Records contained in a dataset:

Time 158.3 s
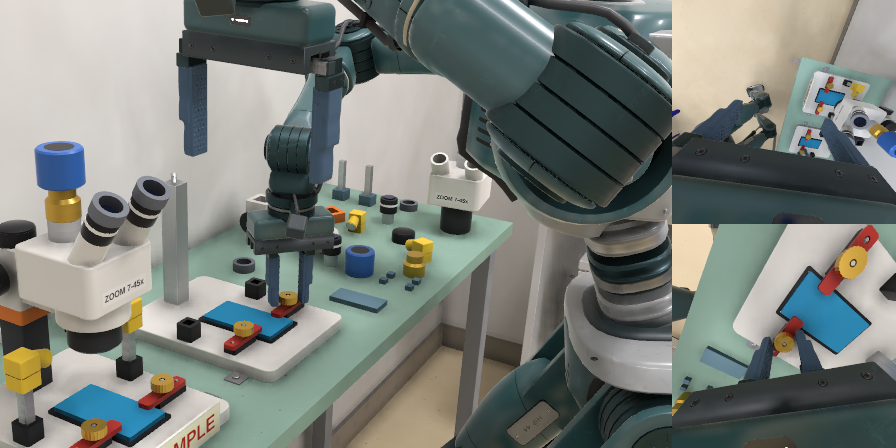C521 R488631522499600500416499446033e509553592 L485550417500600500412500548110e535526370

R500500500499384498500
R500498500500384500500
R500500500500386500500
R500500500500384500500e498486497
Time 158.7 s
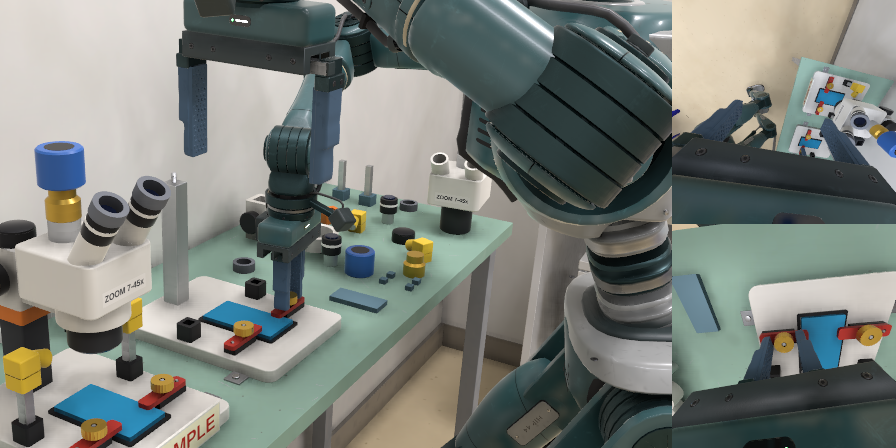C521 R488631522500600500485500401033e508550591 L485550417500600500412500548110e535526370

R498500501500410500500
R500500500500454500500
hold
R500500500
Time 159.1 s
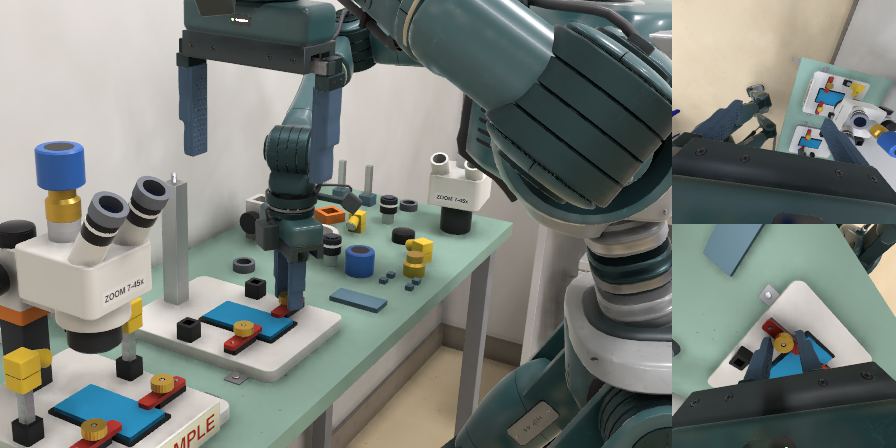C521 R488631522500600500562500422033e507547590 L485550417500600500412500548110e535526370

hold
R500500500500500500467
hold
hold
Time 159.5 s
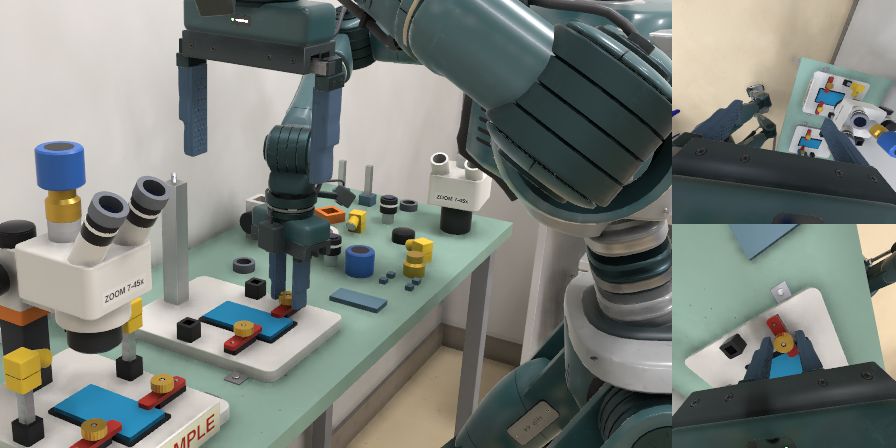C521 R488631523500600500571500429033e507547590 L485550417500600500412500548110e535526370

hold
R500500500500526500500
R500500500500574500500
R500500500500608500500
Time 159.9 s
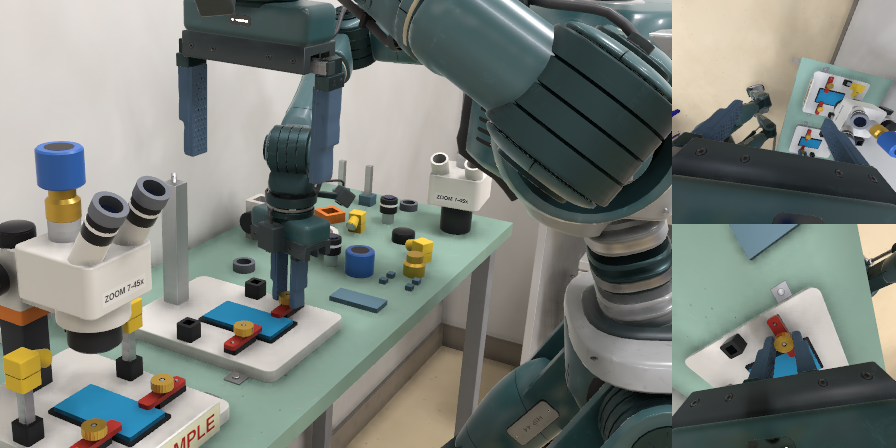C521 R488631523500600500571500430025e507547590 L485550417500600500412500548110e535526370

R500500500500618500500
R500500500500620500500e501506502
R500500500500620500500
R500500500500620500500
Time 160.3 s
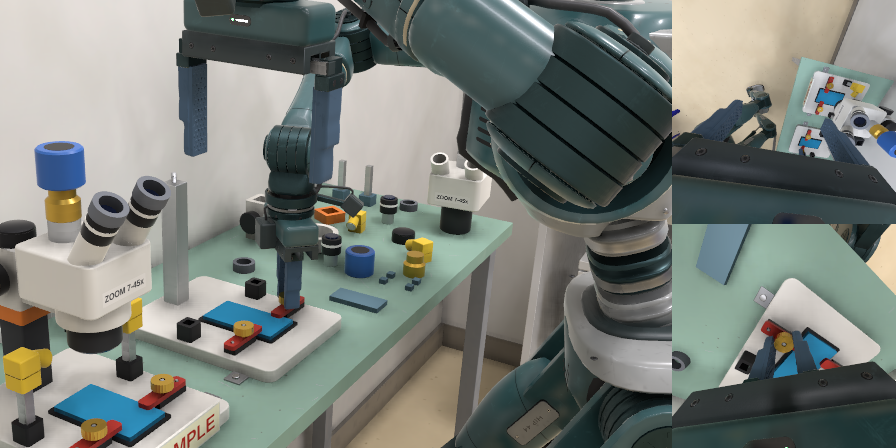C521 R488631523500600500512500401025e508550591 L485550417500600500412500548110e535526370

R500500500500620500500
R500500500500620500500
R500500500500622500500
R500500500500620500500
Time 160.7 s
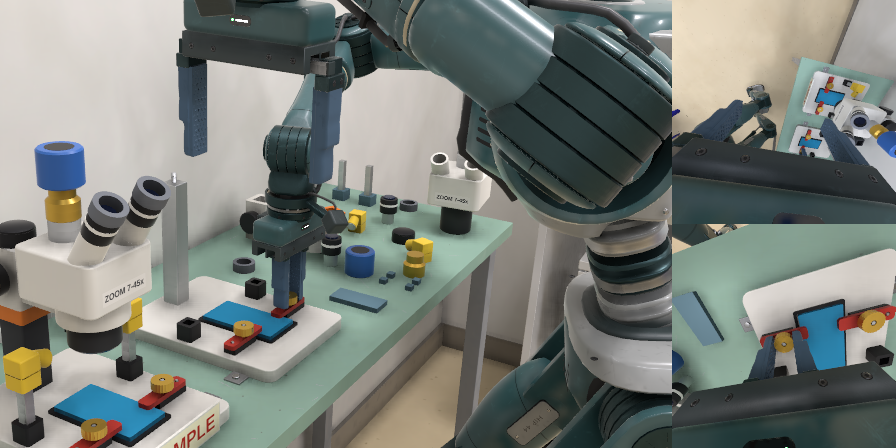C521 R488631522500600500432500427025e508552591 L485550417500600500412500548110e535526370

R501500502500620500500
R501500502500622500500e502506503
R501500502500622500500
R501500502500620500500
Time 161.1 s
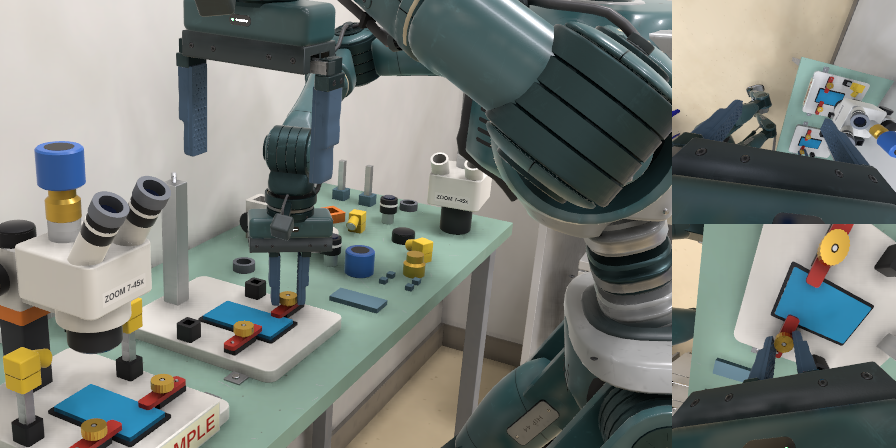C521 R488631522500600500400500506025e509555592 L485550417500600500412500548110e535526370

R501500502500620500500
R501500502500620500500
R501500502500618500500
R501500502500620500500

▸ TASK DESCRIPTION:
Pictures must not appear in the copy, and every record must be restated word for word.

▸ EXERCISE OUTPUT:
Time 158.3 s
C521 R488631522499600500416499446033e509553592 L485550417500600500412500548110e535526370

R500500500499384498500
R500498500500384500500
R500500500500386500500
R500500500500384500500e498486497
Time 158.7 s
C521 R488631522500600500485500401033e508550591 L485550417500600500412500548110e535526370

R498500501500410500500
R500500500500454500500
hold
R500500500
Time 159.1 s
C521 R488631522500600500562500422033e507547590 L485550417500600500412500548110e535526370

hold
R500500500500500500467
hold
hold
Time 159.5 s
C521 R488631523500600500571500429033e507547590 L485550417500600500412500548110e535526370

hold
R500500500500526500500
R500500500500574500500
R500500500500608500500
Time 159.9 s
C521 R488631523500600500571500430025e507547590 L485550417500600500412500548110e535526370

R500500500500618500500
R500500500500620500500e501506502
R500500500500620500500
R500500500500620500500
Time 160.3 s
C521 R488631523500600500512500401025e508550591 L485550417500600500412500548110e535526370

R500500500500620500500
R500500500500620500500
R500500500500622500500
R500500500500620500500
Time 160.7 s
C521 R488631522500600500432500427025e508552591 L485550417500600500412500548110e535526370

R501500502500620500500
R501500502500622500500e502506503
R501500502500622500500
R501500502500620500500
Time 161.1 s
C521 R488631522500600500400500506025e509555592 L485550417500600500412500548110e535526370

R501500502500620500500
R501500502500620500500
R501500502500618500500
R501500502500620500500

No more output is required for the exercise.